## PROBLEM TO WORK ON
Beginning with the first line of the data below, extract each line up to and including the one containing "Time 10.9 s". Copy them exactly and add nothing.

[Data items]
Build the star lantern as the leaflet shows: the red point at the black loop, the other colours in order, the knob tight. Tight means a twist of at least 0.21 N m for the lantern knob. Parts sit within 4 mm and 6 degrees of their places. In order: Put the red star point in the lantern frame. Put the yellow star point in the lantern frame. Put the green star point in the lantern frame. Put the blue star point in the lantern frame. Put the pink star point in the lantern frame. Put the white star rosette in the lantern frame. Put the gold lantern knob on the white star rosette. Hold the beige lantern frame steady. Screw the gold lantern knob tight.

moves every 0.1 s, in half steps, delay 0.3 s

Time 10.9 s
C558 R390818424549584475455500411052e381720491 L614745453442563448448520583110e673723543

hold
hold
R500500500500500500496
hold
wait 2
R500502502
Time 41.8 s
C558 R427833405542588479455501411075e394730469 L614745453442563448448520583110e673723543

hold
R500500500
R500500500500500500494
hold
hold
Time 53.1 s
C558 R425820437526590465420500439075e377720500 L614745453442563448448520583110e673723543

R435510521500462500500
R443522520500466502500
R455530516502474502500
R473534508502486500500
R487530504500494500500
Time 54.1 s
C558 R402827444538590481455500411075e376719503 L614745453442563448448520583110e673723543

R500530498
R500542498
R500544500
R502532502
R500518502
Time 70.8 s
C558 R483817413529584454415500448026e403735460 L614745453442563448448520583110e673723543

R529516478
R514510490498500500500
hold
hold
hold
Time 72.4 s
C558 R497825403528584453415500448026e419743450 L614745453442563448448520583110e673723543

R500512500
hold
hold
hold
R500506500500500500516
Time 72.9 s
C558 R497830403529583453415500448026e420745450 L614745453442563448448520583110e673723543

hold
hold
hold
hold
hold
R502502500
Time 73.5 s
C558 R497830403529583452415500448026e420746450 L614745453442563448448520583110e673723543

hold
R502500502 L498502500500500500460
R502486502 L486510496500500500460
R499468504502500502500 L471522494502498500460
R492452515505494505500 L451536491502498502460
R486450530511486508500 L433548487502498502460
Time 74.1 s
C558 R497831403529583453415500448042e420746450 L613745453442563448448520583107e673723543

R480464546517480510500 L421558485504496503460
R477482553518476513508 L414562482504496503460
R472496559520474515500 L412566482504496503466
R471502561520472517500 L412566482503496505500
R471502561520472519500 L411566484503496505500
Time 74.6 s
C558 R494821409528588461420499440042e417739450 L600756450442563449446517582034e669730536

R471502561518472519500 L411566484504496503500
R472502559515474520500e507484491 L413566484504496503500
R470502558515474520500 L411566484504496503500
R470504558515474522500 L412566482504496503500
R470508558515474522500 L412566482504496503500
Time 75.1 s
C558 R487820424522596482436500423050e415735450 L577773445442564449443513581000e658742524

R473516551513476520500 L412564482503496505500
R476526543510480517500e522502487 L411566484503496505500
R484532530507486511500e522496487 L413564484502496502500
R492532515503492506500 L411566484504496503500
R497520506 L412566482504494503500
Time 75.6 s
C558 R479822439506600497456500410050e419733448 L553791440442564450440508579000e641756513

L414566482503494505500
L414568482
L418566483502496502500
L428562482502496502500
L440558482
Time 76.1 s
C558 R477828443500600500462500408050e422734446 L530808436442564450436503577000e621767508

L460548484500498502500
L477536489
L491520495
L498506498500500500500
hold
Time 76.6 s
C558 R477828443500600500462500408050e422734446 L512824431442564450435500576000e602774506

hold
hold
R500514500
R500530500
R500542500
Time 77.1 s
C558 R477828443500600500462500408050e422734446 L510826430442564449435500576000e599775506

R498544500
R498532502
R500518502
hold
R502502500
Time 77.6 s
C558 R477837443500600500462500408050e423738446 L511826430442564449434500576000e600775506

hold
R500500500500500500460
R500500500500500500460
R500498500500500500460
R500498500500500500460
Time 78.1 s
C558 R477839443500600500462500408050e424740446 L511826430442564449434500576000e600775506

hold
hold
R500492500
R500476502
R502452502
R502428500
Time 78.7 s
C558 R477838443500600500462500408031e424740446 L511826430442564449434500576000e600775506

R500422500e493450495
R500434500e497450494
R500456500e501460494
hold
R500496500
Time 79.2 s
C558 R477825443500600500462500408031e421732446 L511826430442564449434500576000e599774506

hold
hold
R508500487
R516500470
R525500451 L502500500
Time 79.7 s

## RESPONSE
Build the star lantern as the leaflet shows: the red point at the black loop, the other colours in order, the knob tight. Tight means a twist of at least 0.21 N m for the lantern knob. Parts sit within 4 mm and 6 degrees of their places. In order: Put the red star point in the lantern frame. Put the yellow star point in the lantern frame. Put the green star point in the lantern frame. Put the blue star point in the lantern frame. Put the pink star point in the lantern frame. Put the white star rosette in the lantern frame. Put the gold lantern knob on the white star rosette. Hold the beige lantern frame steady. Screw the gold lantern knob tight.

moves every 0.1 s, in half steps, delay 0.3 s

Time 10.9 s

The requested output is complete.